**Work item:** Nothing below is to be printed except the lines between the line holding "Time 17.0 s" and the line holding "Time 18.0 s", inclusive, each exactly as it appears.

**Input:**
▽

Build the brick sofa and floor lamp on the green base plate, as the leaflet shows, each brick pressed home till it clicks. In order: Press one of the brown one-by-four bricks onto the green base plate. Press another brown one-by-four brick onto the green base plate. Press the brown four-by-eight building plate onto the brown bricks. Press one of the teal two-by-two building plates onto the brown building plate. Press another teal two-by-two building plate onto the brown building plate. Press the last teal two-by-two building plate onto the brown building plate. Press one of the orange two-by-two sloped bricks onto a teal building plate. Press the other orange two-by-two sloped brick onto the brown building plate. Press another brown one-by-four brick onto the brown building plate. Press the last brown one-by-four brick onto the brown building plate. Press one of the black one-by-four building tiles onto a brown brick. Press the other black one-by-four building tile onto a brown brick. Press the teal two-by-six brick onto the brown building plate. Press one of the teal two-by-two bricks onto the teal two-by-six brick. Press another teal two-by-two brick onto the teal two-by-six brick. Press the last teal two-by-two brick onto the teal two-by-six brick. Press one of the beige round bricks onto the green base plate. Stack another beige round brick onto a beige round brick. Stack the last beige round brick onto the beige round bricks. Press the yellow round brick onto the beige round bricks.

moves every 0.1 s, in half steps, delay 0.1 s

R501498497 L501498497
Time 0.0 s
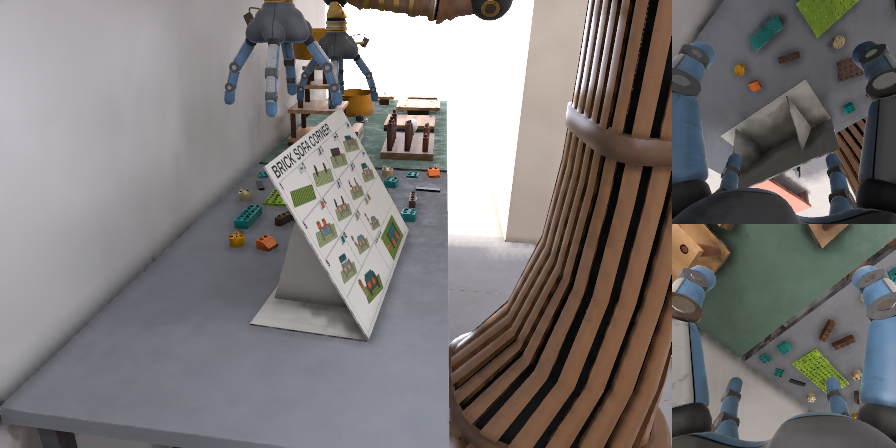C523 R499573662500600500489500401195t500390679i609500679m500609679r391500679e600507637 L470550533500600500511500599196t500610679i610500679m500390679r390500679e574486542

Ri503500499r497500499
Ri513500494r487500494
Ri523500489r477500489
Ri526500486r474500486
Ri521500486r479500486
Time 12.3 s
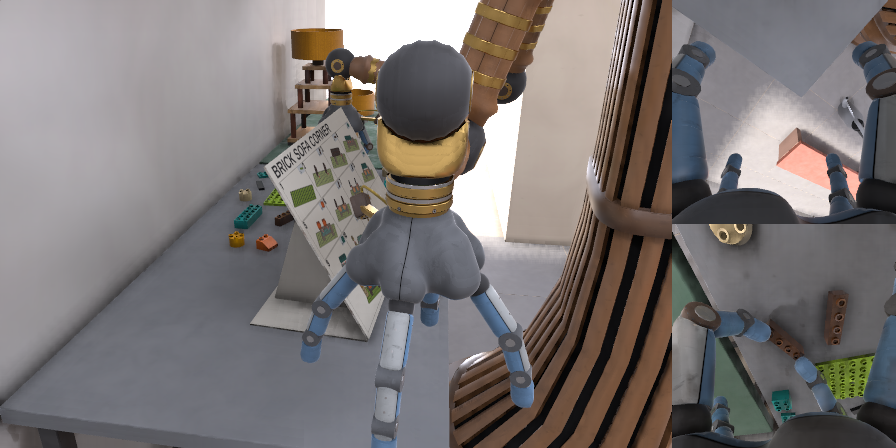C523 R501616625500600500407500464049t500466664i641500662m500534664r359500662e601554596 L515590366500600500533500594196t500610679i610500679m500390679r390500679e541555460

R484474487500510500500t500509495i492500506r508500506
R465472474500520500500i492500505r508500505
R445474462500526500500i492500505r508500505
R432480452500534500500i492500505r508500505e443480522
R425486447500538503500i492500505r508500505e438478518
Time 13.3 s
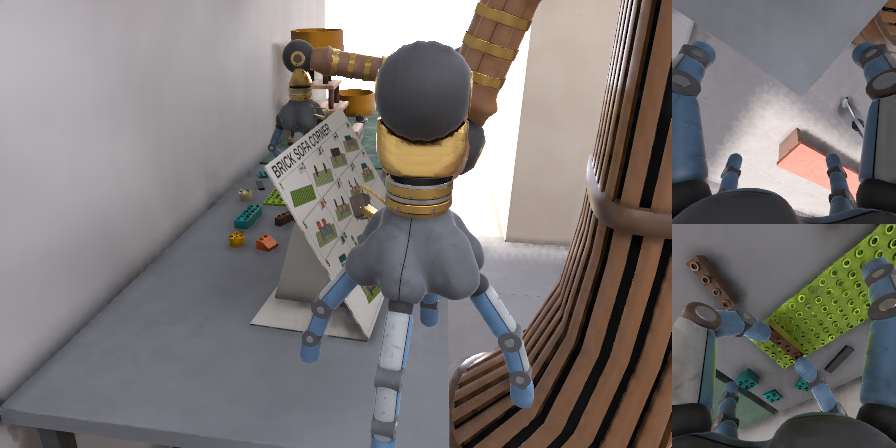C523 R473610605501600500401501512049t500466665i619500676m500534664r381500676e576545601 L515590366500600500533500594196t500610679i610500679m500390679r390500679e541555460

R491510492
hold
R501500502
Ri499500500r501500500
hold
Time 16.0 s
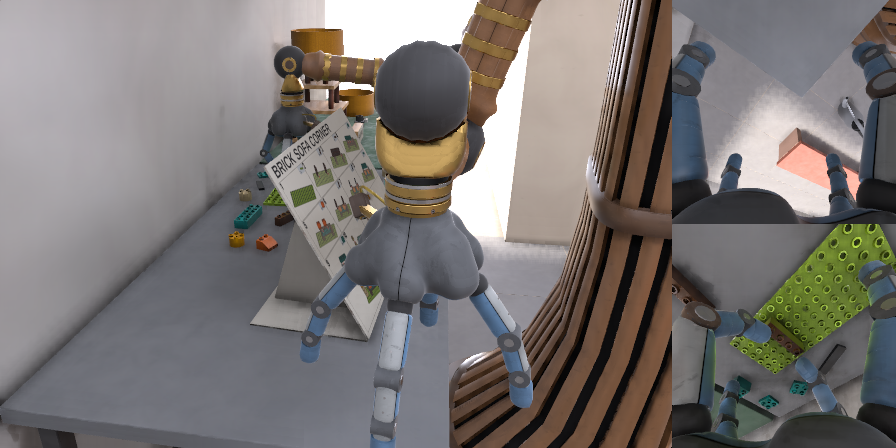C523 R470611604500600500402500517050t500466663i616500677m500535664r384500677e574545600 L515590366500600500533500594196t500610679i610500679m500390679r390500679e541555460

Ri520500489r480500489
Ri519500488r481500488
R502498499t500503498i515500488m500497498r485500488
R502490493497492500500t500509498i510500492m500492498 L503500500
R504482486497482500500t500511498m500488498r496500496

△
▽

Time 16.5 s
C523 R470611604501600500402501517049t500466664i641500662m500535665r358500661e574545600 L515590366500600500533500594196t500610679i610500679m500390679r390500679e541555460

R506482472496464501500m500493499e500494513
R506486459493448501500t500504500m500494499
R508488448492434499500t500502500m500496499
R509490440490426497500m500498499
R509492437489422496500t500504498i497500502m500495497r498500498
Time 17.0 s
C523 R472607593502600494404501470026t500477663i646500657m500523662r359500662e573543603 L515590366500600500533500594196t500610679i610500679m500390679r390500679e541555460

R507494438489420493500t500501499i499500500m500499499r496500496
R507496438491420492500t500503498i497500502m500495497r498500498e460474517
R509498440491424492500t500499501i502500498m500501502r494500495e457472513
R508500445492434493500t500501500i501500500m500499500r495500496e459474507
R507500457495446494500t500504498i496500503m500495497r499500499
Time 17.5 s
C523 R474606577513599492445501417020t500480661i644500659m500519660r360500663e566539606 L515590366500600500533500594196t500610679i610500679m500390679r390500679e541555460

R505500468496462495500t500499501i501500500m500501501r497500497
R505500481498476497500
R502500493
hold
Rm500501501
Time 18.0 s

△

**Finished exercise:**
Time 17.0 s
C523 R472607593502600494404501470026t500477663i646500657m500523662r359500662e573543603 L515590366500600500533500594196t500610679i610500679m500390679r390500679e541555460

R507494438489420493500t500501499i499500500m500499499r496500496
R507496438491420492500t500503498i497500502m500495497r498500498e460474517
R509498440491424492500t500499501i502500498m500501502r494500495e457472513
R508500445492434493500t500501500i501500500m500499500r495500496e459474507
R507500457495446494500t500504498i496500503m500495497r499500499
Time 17.5 s
C523 R474606577513599492445501417020t500480661i644500659m500519660r360500663e566539606 L515590366500600500533500594196t500610679i610500679m500390679r390500679e541555460

R505500468496462495500t500499501i501500500m500501501r497500497
R505500481498476497500
R502500493
hold
Rm500501501
Time 18.0 s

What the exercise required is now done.